TP: It is always, always, the next thing I have not done yet…if I do it right.
HHFA: what’s your painting process? Up and at ‘em? Music? Pets? We’d love to know how you make it happen.
TP:I make myself paint daily, sometimes 7 days a week (2-3 paintings a day if I can). I might not make that next one my favorite, but one thing’s for sure: every time I paint I learn just little a bit more. I know this is the only way to get better too. I have to immerse myself in this world, so far I’ve just been boogie boarding on the surface.
Music, yes, switched off with an occasional DVR’ed movie to which I know every line just as background noise.
But sometimes it goes badly as I accidentally put on a home shopping channel then get so into a painting I haven’t noticed it’s on until the end of the day (then I’m trying to wonder why I have an urge to order up Dolly Parton signature bedroom slippers in a ladies size 6?).
HHFA: where do you find that daily inspiration as you stand in front of a blank canvas?
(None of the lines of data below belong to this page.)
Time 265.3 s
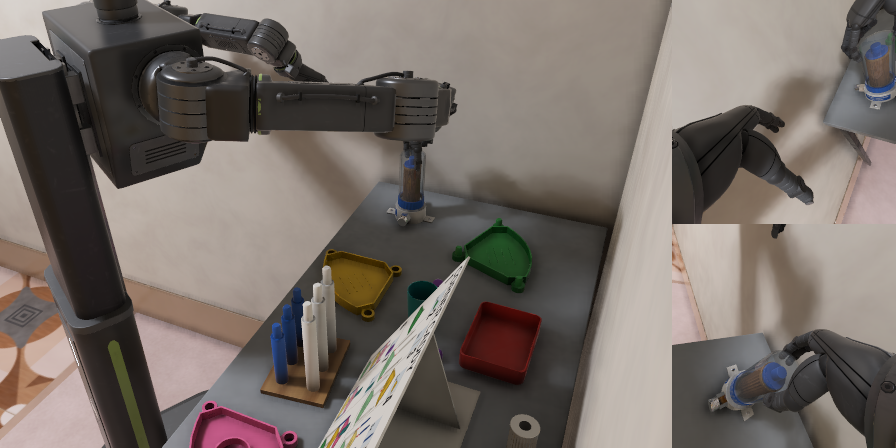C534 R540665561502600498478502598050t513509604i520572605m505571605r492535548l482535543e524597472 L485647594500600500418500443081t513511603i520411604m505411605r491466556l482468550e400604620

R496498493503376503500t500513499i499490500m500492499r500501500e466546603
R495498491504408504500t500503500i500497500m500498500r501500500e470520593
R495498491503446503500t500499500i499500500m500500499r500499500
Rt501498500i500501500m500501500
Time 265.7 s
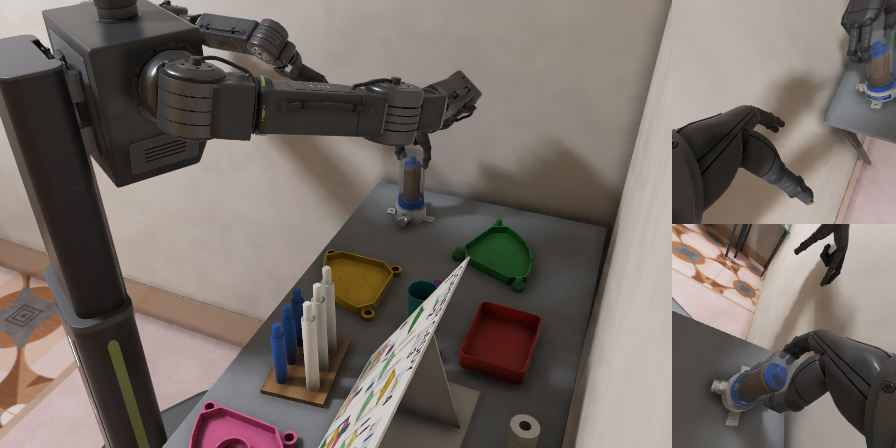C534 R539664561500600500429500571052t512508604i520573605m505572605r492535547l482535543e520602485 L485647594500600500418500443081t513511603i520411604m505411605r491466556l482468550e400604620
TP: inspiration comes from the day before, as I think about how something’s going to look and it festers inside until I’m ready to begin. But the perspiration comes from an ad agency mantra we’d always live with, “you’re only as good as your last ad.” No difference here at all (in fact I live most of my lessons from advertising out through paintings; creating campaigns of an animal, testing one out on my family to see if it’s total crap, and thinking of a way to paint something in a way it’s not been done before), I hate my bad paintings – they stay here in the studio “corner of shame” for months.
HHFA: favorite artist?
TP: I never thought I’d be any sort of artist, even in college, after all I majored in Journalism. I did editorial cartoons for the Daily Tar Heel at UNC but never thought I’d do those later. But as a sophomore there I got a chance to meet editorial cartoonist (and Pulitzer prize winner), Jeff MacNelly of the Chicago Tribune — and was blown away. His humor, style and grace were something to which I aspire every day. He was so nice to me as a student and I was blown away that someone so successful could still be so cordial and approachable.
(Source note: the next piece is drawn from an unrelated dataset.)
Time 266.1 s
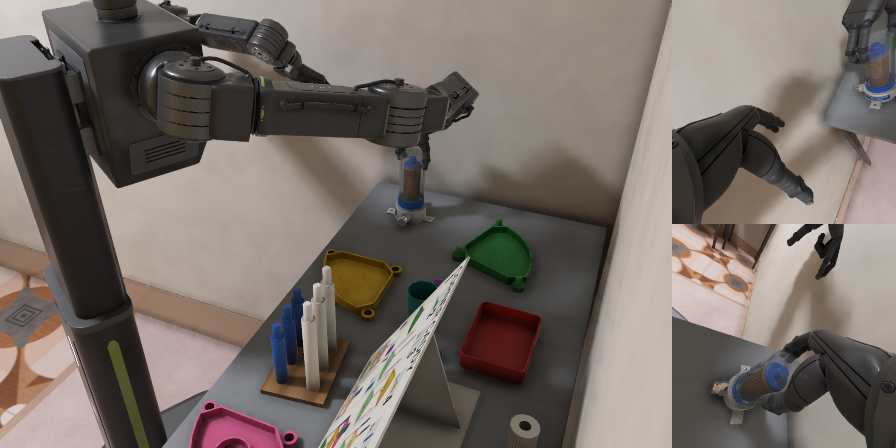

HHFA: favorite medium and why?
TP: I use acrylic (along with mixed media at times) and a blow dryer mounted to a tripod. I have no patience.
HHFA: favorite travel destination and why? City? Beach? Mountains?
TP: as our kids get older we try to visit new places. It doesn’t matter where we go as long as everyone gets along once we’re there. I’ve found great places in all of the above all over.
HHFA: how do you deal with creative blocks? Any remedies?
TP: yes, but I never acknowledge it. I consider it like you would a seasoned driver taking their time on the road with the blinker unknowingly on for too long. If you just give them time they eventually turn. Then you have the road clear again!
The scary thing is that canvas, all white and untouched (well, it used to be). The trick there is to have the sketch ready so you approach it like a hyena to a wounded antelope. Once the first part is tackled I can slow down and have more fun with it.
HHFA: you’ve got 24 hours to live. How would you spend your day?
TP: tough one, but I think since you have not qualified which 24 hours of my life I’d have I’d like to live during a day when I see all my kids finally see their happiness reach their creative potential. It’s such a struggle to be creative and NOT know what you want to do with it. But I hope I can be there for the day when I see them all happy in their own skin doing the kind of things that they love to do and what makes them happy. That would make me happy, indeed!
HHFA: thanks, Trip. We love your happy and energetic paintings and we’re delighted you’re part of our little gallery family.
And, if you’re in town, stop by to feast your eyes on Trip’s paintings. We dare you not to smile when you see them.